PROFESSOR EMILY SPOTTSWOOD’S ARTICLE ACCEPTED FOR PUBLICATION BY TULANE LAW REVIEW

Professor Emily SpottswoodMay 2024 — Professor Emily Spottswood’s article, “Victims as Fact-Finders,” was accepted for publication in Volume 99 of the Tulane Law Review.

Emily Spottswood is a Visiting Professor at Penn State Dickinson Law, and her work focuses on issues relating to the fairness of the trial process. In “Victims as Fact-Finders,” she discusses the widespread tendency of both attorneys and judges to exclude the victims of past crimes from serving as jurors in criminal cases. Her article first illustrates the pervasiveness of the practice, which can arise either through a trial judge’s power to exclude jurors for cause based on potential bias, as well as through the use of peremptory strikes by trial counsel. She then shows the many harms that flow from the practice of victim-exclusion. In particular, she shows that excluding victims undermines the legitimacy of the trial process, that it worsens existing tendencies to under-represent members of marginalized communities on juries, and that it transmits harmful messages regarding the status and equality of victims as members of our civic polity.
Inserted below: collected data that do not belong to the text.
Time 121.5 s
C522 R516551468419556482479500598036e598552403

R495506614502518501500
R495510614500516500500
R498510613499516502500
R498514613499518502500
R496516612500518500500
In addition, she illustrates the flaws in the oft-assumed justification for excluding victims, which is that their alleged partiality towards other victims will corrode the accuracy of trial verdicts. To the contrary, she shows how the unique knowledge that victims have as a result of their painful experiences can enrich deliberations and improve a jury’s ability to determine the truth or falsity of allegations. She concludes the piece by offering practical ways that judges can encourage jury service by victims who are willing, without creating undue risk of further traumatization through their service. She previously presented an early version of this paper at the Evidence Summer Workshop at Vanderbilt University in May of 2023.


Professor Emily Spottswood focuses her research on the process of fact-finding in courts, including issues in evidence law, jury decision-making, the structure of trials, and pre-trial procedure. One strand of her recent work focuses on probabilistic reasoning and the optimal structure of burdens of proof, arguing that varying sanctions continuously in response to varying levels of confidence in guilt has a number of important advantages relative to the all-or-nothing approach that presently predominates in our trial process. In other work, she has drawn attention to a number of structural biases in the design of jury trials, including problems that may stem from default approaches to the ordering of evidence as well as the suboptimality of standard jury instructions concerning conjunctive and disjunctive reasoning.